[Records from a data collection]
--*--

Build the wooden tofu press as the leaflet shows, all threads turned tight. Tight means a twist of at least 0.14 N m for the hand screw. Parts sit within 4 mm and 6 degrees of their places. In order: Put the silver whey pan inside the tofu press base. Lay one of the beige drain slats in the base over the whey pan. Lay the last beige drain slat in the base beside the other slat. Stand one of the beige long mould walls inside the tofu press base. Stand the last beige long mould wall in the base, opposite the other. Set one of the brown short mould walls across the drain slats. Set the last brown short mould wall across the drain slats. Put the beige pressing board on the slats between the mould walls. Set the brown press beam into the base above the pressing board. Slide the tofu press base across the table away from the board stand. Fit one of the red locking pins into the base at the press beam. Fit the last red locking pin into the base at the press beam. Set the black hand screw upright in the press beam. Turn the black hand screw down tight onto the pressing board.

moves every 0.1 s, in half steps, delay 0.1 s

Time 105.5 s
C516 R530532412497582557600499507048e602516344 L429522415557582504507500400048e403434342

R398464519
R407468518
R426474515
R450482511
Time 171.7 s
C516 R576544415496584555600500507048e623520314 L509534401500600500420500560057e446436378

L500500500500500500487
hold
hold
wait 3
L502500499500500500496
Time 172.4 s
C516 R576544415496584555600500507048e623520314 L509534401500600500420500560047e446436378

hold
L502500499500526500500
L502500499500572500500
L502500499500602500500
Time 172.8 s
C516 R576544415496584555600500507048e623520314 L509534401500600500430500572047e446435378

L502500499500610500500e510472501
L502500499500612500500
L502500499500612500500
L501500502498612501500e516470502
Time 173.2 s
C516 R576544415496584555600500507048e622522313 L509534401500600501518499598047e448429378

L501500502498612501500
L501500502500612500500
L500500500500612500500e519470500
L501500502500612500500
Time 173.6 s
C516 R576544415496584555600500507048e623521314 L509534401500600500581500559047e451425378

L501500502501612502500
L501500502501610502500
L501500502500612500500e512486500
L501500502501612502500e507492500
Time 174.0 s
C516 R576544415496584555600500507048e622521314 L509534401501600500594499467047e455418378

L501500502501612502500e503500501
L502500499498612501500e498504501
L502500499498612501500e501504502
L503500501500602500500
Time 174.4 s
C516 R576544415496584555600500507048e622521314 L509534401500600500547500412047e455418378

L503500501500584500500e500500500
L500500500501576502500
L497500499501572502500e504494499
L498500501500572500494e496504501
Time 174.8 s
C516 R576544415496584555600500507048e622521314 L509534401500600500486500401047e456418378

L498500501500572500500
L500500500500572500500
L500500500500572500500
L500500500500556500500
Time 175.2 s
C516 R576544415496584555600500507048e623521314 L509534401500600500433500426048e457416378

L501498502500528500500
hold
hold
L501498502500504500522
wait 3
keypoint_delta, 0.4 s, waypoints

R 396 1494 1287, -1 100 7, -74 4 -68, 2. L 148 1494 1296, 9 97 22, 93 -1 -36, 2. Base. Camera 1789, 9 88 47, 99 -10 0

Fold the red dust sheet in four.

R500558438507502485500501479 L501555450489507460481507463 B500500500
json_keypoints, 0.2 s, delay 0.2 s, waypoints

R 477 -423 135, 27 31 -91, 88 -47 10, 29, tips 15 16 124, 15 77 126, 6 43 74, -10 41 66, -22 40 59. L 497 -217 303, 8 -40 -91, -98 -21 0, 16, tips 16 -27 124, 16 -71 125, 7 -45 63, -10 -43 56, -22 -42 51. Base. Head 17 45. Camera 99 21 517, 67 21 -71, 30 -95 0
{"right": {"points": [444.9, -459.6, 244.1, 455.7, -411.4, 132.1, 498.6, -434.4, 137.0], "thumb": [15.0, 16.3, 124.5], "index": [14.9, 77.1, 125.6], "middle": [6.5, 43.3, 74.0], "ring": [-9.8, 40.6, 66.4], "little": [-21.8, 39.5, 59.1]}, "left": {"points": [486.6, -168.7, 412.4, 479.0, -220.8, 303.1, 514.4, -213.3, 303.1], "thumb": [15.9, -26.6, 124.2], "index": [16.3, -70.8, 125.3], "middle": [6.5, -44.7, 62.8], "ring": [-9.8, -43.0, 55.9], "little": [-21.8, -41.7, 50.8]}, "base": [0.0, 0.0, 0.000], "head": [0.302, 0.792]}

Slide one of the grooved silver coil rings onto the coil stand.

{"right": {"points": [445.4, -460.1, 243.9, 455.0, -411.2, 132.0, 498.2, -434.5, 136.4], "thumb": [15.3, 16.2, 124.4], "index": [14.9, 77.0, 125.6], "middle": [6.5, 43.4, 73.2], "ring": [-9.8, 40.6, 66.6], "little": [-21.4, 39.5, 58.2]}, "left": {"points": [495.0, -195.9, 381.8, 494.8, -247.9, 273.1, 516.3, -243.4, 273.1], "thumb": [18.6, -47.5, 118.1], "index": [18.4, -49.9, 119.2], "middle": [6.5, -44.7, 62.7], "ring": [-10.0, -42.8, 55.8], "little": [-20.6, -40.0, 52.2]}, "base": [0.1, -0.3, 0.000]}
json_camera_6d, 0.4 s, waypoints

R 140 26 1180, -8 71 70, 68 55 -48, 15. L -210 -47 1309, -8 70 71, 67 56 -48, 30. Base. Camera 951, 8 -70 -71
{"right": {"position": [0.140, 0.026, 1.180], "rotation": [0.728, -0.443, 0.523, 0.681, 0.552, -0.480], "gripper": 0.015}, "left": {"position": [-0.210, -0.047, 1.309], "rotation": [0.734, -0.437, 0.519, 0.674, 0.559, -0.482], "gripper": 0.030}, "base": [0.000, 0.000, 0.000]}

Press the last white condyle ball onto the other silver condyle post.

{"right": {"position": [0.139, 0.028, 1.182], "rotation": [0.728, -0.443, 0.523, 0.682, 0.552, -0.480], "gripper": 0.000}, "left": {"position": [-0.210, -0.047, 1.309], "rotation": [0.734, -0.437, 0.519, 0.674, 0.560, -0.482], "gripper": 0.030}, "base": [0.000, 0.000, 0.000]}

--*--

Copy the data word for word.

Build the wooden tofu press as the leaflet shows, all threads turned tight. Tight means a twist of at least 0.14 N m for the hand screw. Parts sit within 4 mm and 6 degrees of their places. In order: Put the silver whey pan inside the tofu press base. Lay one of the beige drain slats in the base over the whey pan. Lay the last beige drain slat in the base beside the other slat. Stand one of the beige long mould walls inside the tofu press base. Stand the last beige long mould wall in the base, opposite the other. Set one of the brown short mould walls across the drain slats. Set the last brown short mould wall across the drain slats. Put the beige pressing board on the slats between the mould walls. Set the brown press beam into the base above the pressing board. Slide the tofu press base across the table away from the board stand. Fit one of the red locking pins into the base at the press beam. Fit the last red locking pin into the base at the press beam. Set the black hand screw upright in the press beam. Turn the black hand screw down tight onto the pressing board.

moves every 0.1 s, in half steps, delay 0.1 s

Time 105.5 s
C516 R530532412497582557600499507048e602516344 L429522415557582504507500400048e403434342

R398464519
R407468518
R426474515
R450482511
Time 171.7 s
C516 R576544415496584555600500507048e623520314 L509534401500600500420500560057e446436378

L500500500500500500487
hold
hold
wait 3
L502500499500500500496
Time 172.4 s
C516 R576544415496584555600500507048e623520314 L509534401500600500420500560047e446436378

hold
L502500499500526500500
L502500499500572500500
L502500499500602500500
Time 172.8 s
C516 R576544415496584555600500507048e623520314 L509534401500600500430500572047e446435378

L502500499500610500500e510472501
L502500499500612500500
L502500499500612500500
L501500502498612501500e516470502
Time 173.2 s
C516 R576544415496584555600500507048e622522313 L509534401500600501518499598047e448429378

L501500502498612501500
L501500502500612500500
L500500500500612500500e519470500
L501500502500612500500
Time 173.6 s
C516 R576544415496584555600500507048e623521314 L509534401500600500581500559047e451425378

L501500502501612502500
L501500502501610502500
L501500502500612500500e512486500
L501500502501612502500e507492500
Time 174.0 s
C516 R576544415496584555600500507048e622521314 L509534401501600500594499467047e455418378

L501500502501612502500e503500501
L502500499498612501500e498504501
L502500499498612501500e501504502
L503500501500602500500
Time 174.4 s
C516 R576544415496584555600500507048e622521314 L509534401500600500547500412047e455418378

L503500501500584500500e500500500
L500500500501576502500
L497500499501572502500e504494499
L498500501500572500494e496504501
Time 174.8 s
C516 R576544415496584555600500507048e622521314 L509534401500600500486500401047e456418378

L498500501500572500500
L500500500500572500500
L500500500500572500500
L500500500500556500500
Time 175.2 s
C516 R576544415496584555600500507048e623521314 L509534401500600500433500426048e457416378

L501498502500528500500
hold
hold
L501498502500504500522
wait 3
keypoint_delta, 0.4 s, waypoints

R 396 1494 1287, -1 100 7, -74 4 -68, 2. L 148 1494 1296, 9 97 22, 93 -1 -36, 2. Base. Camera 1789, 9 88 47, 99 -10 0

Fold the red dust sheet in four.

R500558438507502485500501479 L501555450489507460481507463 B500500500
json_keypoints, 0.2 s, delay 0.2 s, waypoints

R 477 -423 135, 27 31 -91, 88 -47 10, 29, tips 15 16 124, 15 77 126, 6 43 74, -10 41 66, -22 40 59. L 497 -217 303, 8 -40 -91, -98 -21 0, 16, tips 16 -27 124, 16 -71 125, 7 -45 63, -10 -43 56, -22 -42 51. Base. Head 17 45. Camera 99 21 517, 67 21 -71, 30 -95 0
{"right": {"points": [444.9, -459.6, 244.1, 455.7, -411.4, 132.1, 498.6, -434.4, 137.0], "thumb": [15.0, 16.3, 124.5], "index": [14.9, 77.1, 125.6], "middle": [6.5, 43.3, 74.0], "ring": [-9.8, 40.6, 66.4], "little": [-21.8, 39.5, 59.1]}, "left": {"points": [486.6, -168.7, 412.4, 479.0, -220.8, 303.1, 514.4, -213.3, 303.1], "thumb": [15.9, -26.6, 124.2], "index": [16.3, -70.8, 125.3], "middle": [6.5, -44.7, 62.8], "ring": [-9.8, -43.0, 55.9], "little": [-21.8, -41.7, 50.8]}, "base": [0.0, 0.0, 0.000], "head": [0.302, 0.792]}

Slide one of the grooved silver coil rings onto the coil stand.

{"right": {"points": [445.4, -460.1, 243.9, 455.0, -411.2, 132.0, 498.2, -434.5, 136.4], "thumb": [15.3, 16.2, 124.4], "index": [14.9, 77.0, 125.6], "middle": [6.5, 43.4, 73.2], "ring": [-9.8, 40.6, 66.6], "little": [-21.4, 39.5, 58.2]}, "left": {"points": [495.0, -195.9, 381.8, 494.8, -247.9, 273.1, 516.3, -243.4, 273.1], "thumb": [18.6, -47.5, 118.1], "index": [18.4, -49.9, 119.2], "middle": [6.5, -44.7, 62.7], "ring": [-10.0, -42.8, 55.8], "little": [-20.6, -40.0, 52.2]}, "base": [0.1, -0.3, 0.000]}
json_camera_6d, 0.4 s, waypoints

R 140 26 1180, -8 71 70, 68 55 -48, 15. L -210 -47 1309, -8 70 71, 67 56 -48, 30. Base. Camera 951, 8 -70 -71
{"right": {"position": [0.140, 0.026, 1.180], "rotation": [0.728, -0.443, 0.523, 0.681, 0.552, -0.480], "gripper": 0.015}, "left": {"position": [-0.210, -0.047, 1.309], "rotation": [0.734, -0.437, 0.519, 0.674, 0.559, -0.482], "gripper": 0.030}, "base": [0.000, 0.000, 0.000]}

Press the last white condyle ball onto the other silver condyle post.

{"right": {"position": [0.139, 0.028, 1.182], "rotation": [0.728, -0.443, 0.523, 0.682, 0.552, -0.480], "gripper": 0.000}, "left": {"position": [-0.210, -0.047, 1.309], "rotation": [0.734, -0.437, 0.519, 0.674, 0.560, -0.482], "gripper": 0.030}, "base": [0.000, 0.000, 0.000]}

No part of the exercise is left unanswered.